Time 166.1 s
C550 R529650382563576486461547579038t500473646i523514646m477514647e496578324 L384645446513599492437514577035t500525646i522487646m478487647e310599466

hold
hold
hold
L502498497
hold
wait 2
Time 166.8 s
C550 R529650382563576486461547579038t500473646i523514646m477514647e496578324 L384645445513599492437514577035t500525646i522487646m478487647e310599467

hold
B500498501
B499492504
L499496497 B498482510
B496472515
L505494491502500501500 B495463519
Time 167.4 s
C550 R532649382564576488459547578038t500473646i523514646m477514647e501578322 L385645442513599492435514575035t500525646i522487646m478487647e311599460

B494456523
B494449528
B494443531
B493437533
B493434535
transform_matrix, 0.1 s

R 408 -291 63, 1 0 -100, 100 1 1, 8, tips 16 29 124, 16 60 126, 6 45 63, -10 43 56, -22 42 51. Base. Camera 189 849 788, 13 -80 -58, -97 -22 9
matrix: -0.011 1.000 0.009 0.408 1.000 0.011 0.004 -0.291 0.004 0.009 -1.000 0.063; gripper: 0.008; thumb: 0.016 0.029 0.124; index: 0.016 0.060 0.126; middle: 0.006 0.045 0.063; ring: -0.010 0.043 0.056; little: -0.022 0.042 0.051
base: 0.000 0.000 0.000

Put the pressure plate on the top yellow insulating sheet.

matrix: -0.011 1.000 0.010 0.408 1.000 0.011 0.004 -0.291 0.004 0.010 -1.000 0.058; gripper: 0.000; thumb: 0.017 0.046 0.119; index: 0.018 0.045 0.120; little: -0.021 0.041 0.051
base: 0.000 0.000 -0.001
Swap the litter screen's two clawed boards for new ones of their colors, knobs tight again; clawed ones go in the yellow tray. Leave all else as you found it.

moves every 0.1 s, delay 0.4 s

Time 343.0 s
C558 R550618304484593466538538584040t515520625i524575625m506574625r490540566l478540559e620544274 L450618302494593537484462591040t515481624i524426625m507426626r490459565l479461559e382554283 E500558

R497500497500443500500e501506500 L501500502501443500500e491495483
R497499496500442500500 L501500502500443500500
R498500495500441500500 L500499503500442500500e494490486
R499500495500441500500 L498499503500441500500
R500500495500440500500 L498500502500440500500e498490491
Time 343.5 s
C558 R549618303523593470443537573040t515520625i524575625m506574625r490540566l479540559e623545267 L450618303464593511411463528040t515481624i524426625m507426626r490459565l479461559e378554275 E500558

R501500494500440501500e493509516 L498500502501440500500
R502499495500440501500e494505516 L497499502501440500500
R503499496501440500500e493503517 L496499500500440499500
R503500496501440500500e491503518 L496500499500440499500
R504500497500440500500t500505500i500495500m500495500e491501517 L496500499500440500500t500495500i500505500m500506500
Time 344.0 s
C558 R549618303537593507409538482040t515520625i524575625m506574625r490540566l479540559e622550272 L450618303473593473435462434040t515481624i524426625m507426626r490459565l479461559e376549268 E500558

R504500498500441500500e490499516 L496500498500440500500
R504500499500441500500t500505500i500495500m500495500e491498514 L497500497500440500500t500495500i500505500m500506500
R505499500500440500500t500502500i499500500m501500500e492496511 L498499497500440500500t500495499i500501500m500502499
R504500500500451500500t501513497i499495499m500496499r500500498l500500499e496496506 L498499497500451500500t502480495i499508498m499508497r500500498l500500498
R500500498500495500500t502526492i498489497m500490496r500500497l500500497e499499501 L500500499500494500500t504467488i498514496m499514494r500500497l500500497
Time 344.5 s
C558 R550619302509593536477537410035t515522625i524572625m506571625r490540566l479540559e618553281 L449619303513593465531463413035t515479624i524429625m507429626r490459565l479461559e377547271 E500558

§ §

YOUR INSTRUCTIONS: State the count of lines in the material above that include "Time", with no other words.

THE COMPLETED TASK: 7